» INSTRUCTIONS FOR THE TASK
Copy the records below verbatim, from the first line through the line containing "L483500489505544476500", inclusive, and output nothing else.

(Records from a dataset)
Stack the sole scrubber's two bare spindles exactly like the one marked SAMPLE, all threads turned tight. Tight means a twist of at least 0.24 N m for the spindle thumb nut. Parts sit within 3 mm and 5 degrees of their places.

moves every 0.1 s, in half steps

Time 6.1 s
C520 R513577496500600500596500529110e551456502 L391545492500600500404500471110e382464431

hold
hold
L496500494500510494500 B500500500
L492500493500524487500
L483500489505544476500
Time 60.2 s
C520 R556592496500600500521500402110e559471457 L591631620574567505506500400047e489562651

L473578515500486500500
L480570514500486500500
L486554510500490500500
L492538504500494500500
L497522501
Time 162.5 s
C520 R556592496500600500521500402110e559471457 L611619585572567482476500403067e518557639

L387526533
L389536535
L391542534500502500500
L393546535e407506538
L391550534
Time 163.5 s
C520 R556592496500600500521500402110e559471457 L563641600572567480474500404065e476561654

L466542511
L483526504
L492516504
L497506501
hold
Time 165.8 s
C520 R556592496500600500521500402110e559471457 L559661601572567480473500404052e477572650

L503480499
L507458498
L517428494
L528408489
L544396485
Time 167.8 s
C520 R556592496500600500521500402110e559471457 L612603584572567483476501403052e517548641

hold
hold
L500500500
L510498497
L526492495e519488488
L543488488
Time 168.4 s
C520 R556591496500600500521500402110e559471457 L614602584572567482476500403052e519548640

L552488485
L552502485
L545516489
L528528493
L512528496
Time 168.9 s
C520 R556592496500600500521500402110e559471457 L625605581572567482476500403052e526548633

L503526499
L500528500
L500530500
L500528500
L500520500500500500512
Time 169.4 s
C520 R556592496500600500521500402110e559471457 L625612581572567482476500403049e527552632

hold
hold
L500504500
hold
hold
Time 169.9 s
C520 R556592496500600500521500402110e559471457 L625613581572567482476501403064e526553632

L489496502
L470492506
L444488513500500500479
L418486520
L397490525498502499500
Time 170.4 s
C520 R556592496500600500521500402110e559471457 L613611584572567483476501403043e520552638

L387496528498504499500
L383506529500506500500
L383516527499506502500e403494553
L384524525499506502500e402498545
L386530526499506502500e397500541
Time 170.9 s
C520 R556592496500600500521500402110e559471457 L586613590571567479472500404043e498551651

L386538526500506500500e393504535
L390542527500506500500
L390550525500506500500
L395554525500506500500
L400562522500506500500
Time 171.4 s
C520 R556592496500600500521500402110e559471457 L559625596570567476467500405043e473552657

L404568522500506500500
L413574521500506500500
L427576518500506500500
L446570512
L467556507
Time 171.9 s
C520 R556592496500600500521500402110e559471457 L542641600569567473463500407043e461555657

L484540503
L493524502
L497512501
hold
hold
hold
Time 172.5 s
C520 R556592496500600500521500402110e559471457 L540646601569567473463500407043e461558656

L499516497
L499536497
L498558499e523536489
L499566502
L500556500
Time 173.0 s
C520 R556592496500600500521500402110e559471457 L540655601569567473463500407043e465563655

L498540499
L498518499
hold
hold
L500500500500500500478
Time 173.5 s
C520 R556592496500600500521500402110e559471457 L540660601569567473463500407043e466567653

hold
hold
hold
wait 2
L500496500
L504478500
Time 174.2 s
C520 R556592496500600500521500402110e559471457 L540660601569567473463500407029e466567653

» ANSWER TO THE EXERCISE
Stack the sole scrubber's two bare spindles exactly like the one marked SAMPLE, all threads turned tight. Tight means a twist of at least 0.24 N m for the spindle thumb nut. Parts sit within 3 mm and 5 degrees of their places.

moves every 0.1 s, in half steps

Time 6.1 s
C520 R513577496500600500596500529110e551456502 L391545492500600500404500471110e382464431

hold
hold
L496500494500510494500 B500500500
L492500493500524487500
L483500489505544476500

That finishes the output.